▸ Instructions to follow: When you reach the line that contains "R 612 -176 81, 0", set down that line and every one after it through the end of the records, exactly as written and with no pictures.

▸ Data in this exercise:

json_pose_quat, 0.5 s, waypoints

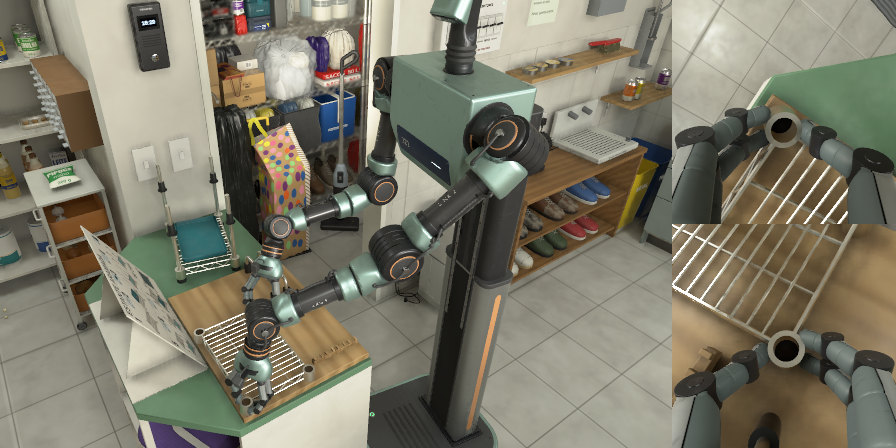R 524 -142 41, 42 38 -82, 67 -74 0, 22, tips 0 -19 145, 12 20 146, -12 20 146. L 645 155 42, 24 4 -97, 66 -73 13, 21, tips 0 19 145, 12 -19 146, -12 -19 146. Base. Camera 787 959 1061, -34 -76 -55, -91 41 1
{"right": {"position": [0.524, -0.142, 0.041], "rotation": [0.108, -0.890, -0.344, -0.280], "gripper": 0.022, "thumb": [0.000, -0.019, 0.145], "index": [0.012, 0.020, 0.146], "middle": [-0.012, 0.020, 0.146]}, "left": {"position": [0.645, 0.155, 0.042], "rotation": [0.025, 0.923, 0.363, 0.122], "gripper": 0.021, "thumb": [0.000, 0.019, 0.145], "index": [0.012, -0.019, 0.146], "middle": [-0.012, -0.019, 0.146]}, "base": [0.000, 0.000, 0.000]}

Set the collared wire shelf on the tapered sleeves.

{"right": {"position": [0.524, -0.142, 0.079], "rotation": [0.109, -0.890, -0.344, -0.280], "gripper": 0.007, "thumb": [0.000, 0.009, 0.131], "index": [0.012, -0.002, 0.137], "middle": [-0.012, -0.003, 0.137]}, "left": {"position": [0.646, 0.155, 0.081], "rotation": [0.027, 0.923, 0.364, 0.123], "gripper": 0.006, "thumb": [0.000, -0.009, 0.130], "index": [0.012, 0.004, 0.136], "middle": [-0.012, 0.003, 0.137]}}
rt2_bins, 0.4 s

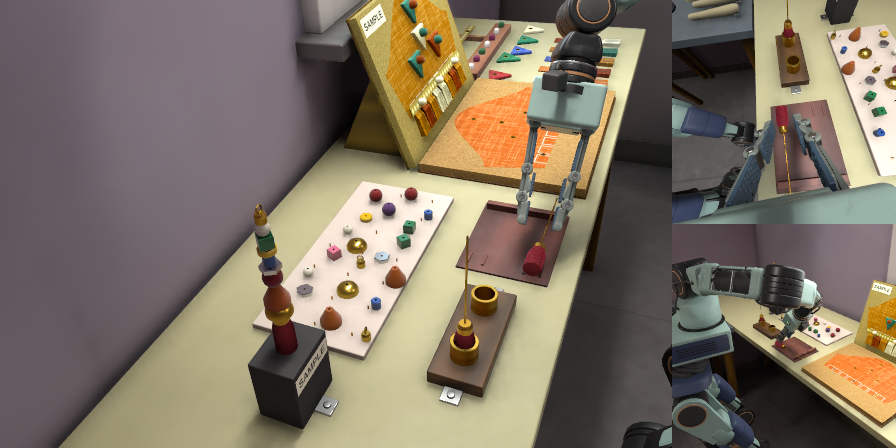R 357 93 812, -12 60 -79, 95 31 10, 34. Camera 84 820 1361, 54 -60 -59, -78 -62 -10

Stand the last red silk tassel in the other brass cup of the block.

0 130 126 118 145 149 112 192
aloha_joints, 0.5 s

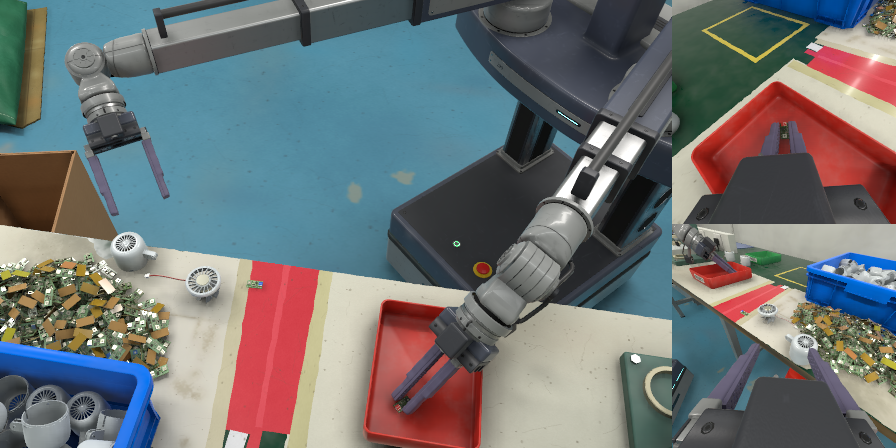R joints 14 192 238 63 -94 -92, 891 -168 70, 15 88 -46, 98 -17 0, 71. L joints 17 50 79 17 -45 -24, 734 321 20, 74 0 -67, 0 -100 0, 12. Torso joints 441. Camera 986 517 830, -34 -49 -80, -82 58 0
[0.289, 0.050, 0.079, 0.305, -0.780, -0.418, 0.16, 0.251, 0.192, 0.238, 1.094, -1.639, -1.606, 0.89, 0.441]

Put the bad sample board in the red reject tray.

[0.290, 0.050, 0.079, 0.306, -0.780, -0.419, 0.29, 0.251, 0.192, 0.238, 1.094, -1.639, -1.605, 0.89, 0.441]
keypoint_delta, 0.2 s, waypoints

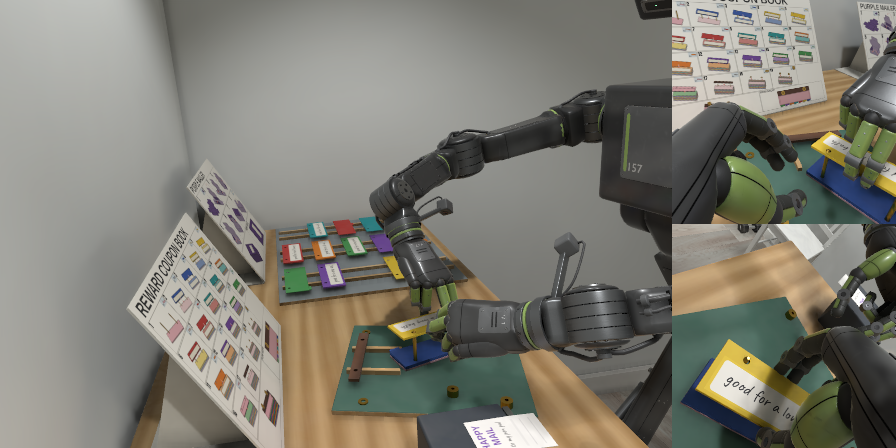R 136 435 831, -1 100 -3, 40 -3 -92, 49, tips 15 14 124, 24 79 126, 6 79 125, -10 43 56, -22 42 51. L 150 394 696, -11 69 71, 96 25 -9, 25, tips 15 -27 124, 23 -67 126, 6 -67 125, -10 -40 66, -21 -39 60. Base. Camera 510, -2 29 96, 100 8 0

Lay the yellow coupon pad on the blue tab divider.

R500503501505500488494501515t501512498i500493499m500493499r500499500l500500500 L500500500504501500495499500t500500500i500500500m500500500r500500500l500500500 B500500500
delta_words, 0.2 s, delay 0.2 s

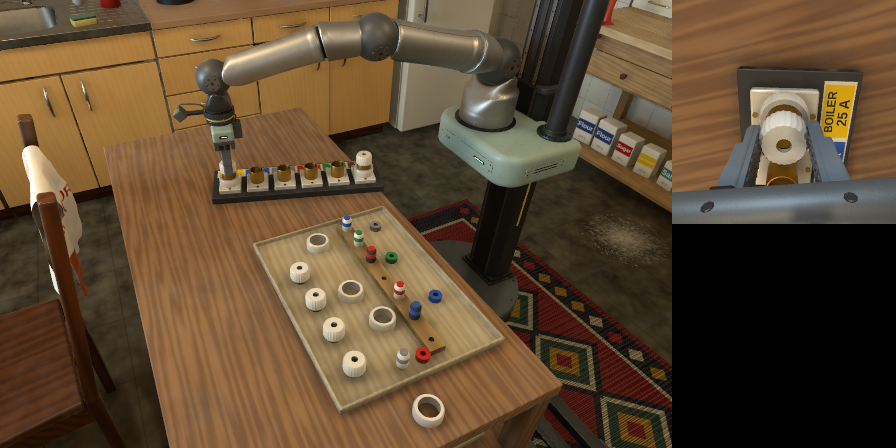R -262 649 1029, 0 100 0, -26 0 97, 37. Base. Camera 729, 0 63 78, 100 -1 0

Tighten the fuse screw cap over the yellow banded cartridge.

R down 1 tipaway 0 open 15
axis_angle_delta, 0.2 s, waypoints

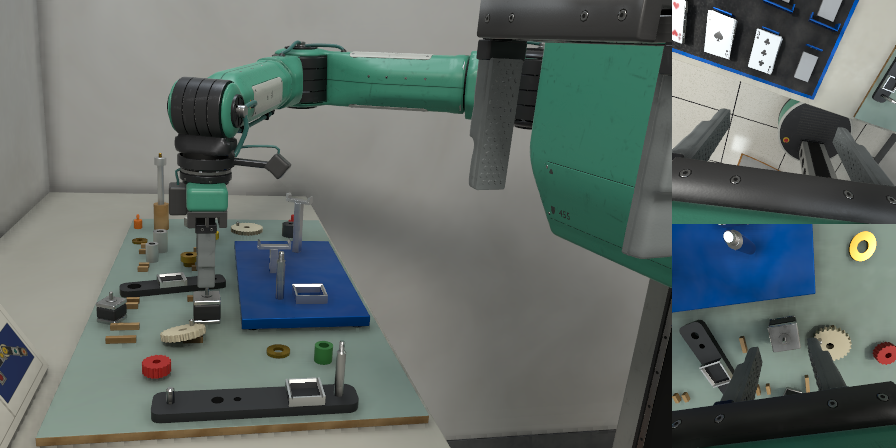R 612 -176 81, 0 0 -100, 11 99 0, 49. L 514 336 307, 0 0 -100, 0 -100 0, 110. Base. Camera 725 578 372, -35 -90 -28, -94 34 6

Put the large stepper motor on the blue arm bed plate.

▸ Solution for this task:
R 612 -176 81, 0 0 -100, 11 99 0, 49. L 514 336 307, 0 0 -100, 0 -100 0, 110. Base. Camera 725 578 372, -35 -90 -28, -94 34 6

Put the large stepper motor on the blue arm bed plate.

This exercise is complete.